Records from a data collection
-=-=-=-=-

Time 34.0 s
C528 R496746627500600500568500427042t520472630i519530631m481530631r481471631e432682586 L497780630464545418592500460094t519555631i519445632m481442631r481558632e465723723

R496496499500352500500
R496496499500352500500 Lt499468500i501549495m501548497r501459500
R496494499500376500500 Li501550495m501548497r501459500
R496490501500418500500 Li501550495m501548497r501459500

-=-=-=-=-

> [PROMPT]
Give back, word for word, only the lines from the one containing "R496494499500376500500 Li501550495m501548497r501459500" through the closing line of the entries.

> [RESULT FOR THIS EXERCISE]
R496494499500376500500 Li501550495m501548497r501459500
R496490501500418500500 Li501550495m501548497r501459500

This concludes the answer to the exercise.